Each time the loop runs, the amount of “Extra” data added is twice the amount of the previous pass through the loop. They are almost all exactly powers of two. This extra chunk of data doubling each Append call causes the size of the stream to explode out of control very quickly. For example after 25 attachment calls, there is an extra 256MB of data getting shoved around that as far as we can tell is useless and simply shouldn’t be there. This also takes a silly amount of time to process up in those numbers of attachments. This behavior doesn’t seem to change even when saving the output each loop iteration to an actual pdf file and reloading through Document() either.

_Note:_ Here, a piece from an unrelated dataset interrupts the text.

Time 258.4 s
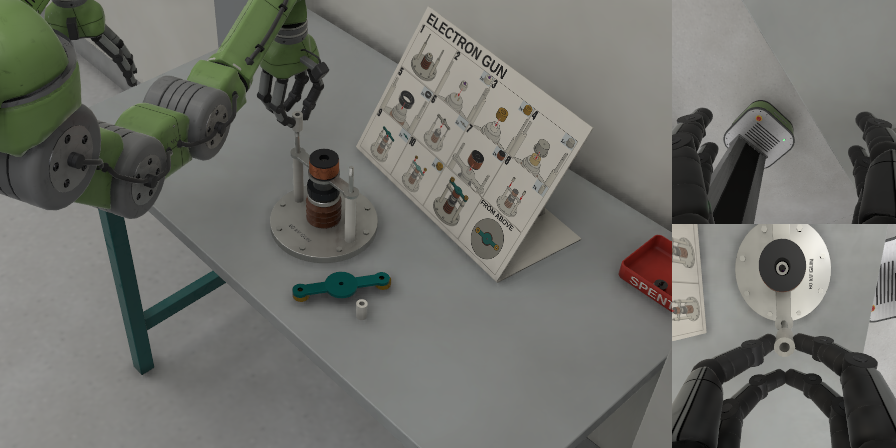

Where is this data coming from and how can I get rid of it?

Solved:


This behavior no longer occurs in Aspose.PDF 7.0.0.0

Hi Michael,


Thanks for contacting support and sorry for the delayed response.

I am glad to hear that your problem seems to be resolved with later version. However I would still recommend you to please try using the latest release of Aspose.Pdf for .NET 8.1.0 and till this release, we have made quite some improvements in terms of memory utilization and processing optimization. In case you still encounter the similar issue or you have any further query, please feel free to contact.